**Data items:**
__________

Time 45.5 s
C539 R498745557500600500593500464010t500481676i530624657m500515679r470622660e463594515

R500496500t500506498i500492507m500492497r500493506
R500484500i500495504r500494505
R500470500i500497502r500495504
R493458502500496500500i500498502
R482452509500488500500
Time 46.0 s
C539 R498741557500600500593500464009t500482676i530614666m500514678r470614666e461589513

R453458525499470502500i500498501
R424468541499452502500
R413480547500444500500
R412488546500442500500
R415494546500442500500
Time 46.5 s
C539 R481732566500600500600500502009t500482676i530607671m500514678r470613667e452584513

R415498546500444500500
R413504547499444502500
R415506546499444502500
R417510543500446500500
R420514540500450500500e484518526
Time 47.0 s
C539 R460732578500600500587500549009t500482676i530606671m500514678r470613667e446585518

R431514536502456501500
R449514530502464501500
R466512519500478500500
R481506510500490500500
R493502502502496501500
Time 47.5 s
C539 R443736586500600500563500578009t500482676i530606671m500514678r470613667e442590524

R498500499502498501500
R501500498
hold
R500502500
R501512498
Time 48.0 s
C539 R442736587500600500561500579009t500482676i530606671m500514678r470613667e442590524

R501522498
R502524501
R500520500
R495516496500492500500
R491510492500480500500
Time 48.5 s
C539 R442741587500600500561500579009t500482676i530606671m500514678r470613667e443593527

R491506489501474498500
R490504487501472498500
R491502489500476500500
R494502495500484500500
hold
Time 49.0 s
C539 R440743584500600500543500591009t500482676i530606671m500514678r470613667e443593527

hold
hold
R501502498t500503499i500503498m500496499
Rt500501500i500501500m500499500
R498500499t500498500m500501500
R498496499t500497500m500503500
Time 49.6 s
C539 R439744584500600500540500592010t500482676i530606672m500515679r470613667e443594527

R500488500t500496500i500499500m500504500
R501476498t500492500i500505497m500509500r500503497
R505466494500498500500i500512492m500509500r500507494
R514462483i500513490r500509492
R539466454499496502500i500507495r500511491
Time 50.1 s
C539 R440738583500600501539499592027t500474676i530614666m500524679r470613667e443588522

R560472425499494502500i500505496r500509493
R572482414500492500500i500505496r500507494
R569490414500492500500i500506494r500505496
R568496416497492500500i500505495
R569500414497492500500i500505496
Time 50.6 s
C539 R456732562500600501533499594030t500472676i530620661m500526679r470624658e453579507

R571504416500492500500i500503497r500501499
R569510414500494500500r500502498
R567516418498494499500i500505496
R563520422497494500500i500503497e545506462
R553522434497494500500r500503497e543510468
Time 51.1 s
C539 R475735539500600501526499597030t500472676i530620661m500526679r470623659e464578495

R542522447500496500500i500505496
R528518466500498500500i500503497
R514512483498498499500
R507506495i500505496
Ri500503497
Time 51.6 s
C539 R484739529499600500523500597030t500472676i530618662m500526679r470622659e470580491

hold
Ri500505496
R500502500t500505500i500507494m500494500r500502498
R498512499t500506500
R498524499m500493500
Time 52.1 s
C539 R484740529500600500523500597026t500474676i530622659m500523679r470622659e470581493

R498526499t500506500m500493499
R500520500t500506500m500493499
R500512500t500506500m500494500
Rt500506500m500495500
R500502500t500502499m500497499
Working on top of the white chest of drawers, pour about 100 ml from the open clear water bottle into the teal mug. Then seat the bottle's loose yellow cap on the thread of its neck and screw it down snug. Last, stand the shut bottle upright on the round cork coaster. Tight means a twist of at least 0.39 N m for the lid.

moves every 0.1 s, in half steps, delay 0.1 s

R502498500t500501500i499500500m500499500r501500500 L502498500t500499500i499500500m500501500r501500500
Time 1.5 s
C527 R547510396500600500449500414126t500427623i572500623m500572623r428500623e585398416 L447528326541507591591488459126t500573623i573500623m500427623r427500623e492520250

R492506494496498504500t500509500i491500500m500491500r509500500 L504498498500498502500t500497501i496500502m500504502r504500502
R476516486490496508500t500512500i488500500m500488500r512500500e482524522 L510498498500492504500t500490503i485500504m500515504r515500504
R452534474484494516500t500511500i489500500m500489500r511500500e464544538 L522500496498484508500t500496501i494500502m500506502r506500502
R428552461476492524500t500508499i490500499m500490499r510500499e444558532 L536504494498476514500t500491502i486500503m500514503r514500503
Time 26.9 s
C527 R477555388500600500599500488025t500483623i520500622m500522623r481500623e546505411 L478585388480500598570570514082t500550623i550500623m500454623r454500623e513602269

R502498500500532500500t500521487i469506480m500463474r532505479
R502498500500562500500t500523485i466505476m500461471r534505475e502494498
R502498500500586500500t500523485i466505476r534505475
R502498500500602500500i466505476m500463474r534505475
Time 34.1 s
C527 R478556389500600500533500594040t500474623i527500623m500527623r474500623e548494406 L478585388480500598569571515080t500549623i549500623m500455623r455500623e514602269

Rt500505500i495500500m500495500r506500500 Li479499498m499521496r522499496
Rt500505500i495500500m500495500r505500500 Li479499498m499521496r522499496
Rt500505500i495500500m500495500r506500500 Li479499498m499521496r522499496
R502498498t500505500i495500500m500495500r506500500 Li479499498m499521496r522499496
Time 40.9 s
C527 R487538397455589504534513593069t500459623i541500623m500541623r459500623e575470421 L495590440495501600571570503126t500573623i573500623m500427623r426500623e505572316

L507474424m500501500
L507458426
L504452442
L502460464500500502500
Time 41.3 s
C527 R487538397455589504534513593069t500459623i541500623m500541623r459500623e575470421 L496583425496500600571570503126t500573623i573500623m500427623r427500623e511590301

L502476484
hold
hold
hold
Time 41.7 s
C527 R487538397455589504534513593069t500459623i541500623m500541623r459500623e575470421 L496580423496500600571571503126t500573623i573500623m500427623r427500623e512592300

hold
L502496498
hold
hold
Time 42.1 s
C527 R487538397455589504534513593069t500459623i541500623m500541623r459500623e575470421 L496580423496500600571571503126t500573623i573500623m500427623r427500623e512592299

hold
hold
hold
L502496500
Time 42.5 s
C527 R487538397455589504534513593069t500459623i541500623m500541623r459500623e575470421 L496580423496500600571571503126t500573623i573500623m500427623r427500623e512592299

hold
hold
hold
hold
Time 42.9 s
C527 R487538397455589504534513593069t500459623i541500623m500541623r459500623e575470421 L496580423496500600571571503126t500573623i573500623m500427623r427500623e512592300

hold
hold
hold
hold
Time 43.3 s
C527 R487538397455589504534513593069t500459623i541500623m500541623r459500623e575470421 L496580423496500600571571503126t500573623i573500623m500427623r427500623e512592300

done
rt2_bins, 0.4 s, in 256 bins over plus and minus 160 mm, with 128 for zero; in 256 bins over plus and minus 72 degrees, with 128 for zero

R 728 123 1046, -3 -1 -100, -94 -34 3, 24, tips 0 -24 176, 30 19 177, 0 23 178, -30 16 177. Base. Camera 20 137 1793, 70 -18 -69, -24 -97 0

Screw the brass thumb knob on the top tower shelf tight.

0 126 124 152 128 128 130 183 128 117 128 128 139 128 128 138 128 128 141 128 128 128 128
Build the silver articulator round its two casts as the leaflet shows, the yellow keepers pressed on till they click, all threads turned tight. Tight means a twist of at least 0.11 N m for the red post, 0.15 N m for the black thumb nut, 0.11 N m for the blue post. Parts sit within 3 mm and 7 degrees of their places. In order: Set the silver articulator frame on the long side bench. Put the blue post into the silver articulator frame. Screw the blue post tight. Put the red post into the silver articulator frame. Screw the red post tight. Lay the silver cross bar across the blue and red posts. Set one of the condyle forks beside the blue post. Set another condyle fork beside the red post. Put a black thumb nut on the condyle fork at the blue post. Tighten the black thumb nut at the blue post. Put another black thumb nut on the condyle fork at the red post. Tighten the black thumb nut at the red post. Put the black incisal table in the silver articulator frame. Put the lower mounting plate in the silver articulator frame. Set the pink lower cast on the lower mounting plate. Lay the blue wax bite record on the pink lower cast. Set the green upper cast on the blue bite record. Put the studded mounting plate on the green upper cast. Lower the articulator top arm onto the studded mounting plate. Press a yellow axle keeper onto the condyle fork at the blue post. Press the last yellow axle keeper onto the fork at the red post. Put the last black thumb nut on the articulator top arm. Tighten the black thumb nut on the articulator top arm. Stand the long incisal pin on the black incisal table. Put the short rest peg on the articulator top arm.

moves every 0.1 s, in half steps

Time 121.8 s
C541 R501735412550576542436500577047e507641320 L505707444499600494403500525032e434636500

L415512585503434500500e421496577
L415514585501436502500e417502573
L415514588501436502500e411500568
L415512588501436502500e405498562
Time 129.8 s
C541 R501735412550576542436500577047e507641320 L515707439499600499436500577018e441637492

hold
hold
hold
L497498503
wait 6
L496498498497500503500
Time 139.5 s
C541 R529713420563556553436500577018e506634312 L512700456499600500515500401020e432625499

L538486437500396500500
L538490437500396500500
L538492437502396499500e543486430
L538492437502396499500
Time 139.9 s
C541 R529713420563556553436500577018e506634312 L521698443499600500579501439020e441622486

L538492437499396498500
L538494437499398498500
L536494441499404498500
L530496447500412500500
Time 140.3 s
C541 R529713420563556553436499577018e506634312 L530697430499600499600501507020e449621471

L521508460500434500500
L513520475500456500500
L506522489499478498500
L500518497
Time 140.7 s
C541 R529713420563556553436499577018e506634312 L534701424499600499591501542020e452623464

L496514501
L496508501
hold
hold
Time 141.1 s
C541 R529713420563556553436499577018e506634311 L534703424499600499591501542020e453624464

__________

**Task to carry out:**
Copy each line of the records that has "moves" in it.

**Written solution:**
moves every 0.1 s, in half steps, delay 0.1 s
moves every 0.1 s, in half steps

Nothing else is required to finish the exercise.